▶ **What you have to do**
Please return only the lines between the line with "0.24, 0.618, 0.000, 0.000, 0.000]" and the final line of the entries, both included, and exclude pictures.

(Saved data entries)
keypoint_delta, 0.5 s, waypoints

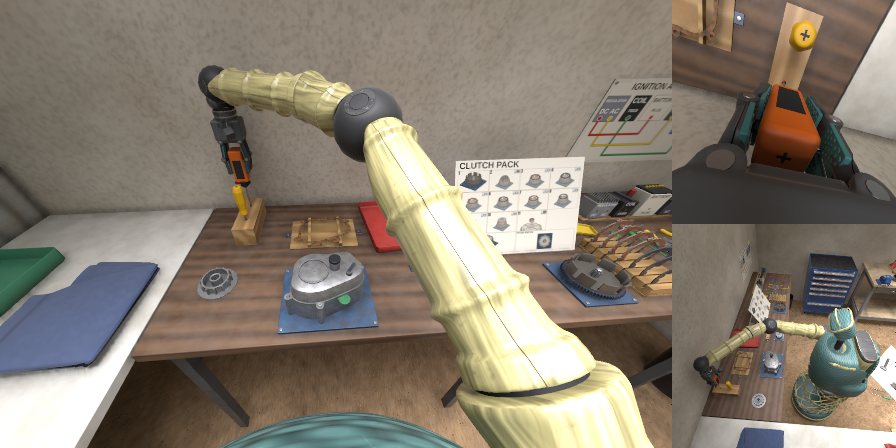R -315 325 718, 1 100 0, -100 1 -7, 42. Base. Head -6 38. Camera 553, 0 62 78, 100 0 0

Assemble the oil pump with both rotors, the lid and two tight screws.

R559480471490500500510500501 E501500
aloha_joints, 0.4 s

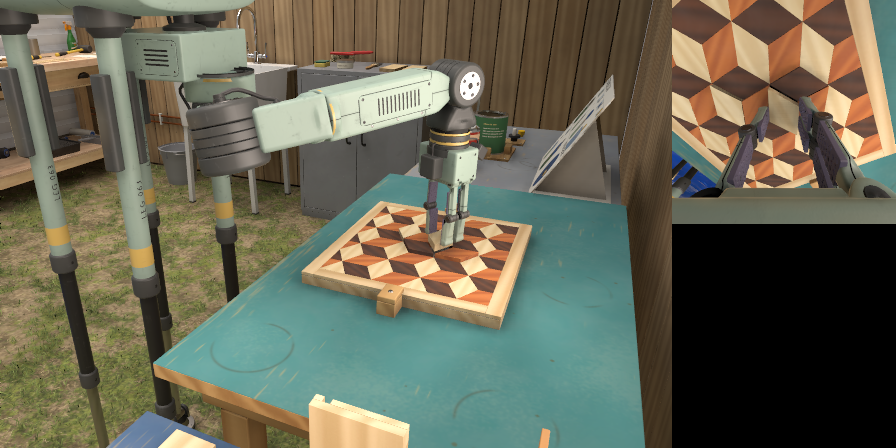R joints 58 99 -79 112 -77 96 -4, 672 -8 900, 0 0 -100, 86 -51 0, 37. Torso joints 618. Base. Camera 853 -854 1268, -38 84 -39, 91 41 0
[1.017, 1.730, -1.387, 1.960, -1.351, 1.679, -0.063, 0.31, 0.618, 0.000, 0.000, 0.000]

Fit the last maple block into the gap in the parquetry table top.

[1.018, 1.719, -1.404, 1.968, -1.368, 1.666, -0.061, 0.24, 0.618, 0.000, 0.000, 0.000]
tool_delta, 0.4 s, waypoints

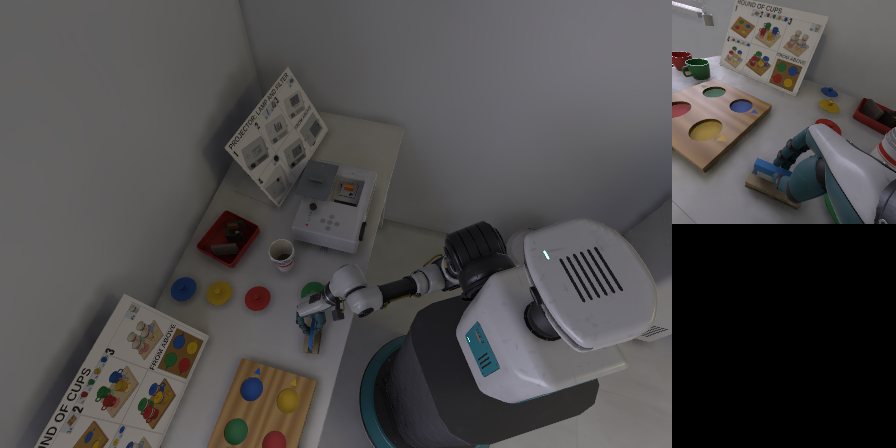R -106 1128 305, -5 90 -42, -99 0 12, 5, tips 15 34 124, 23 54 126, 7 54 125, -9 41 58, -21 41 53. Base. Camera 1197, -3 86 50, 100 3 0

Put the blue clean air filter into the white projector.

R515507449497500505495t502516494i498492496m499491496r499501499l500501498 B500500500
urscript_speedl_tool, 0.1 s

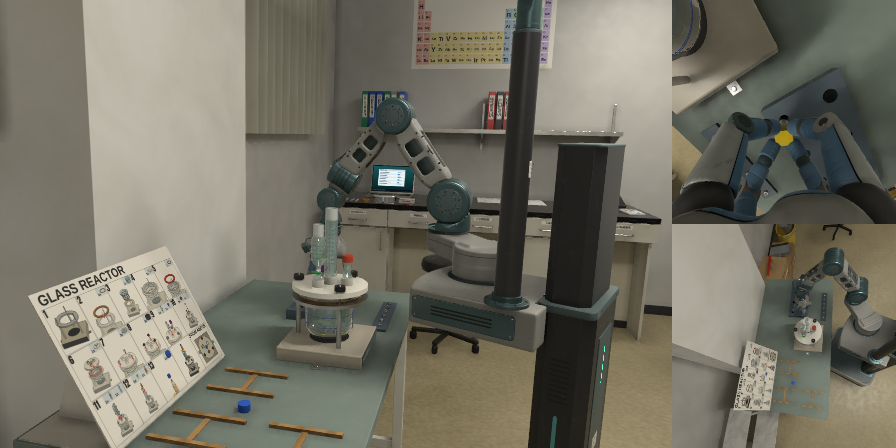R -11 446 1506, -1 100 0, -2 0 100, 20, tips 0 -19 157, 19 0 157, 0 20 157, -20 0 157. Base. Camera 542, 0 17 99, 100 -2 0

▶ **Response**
[1.018, 1.719, -1.404, 1.968, -1.368, 1.666, -0.061, 0.24, 0.618, 0.000, 0.000, 0.000]
tool_delta, 0.4 s, waypoints

R -106 1128 305, -5 90 -42, -99 0 12, 5, tips 15 34 124, 23 54 126, 7 54 125, -9 41 58, -21 41 53. Base. Camera 1197, -3 86 50, 100 3 0

Put the blue clean air filter into the white projector.

R515507449497500505495t502516494i498492496m499491496r499501499l500501498 B500500500
urscript_speedl_tool, 0.1 s

R -11 446 1506, -1 100 0, -2 0 100, 20, tips 0 -19 157, 19 0 157, 0 20 157, -20 0 157. Base. Camera 542, 0 17 99, 100 -2 0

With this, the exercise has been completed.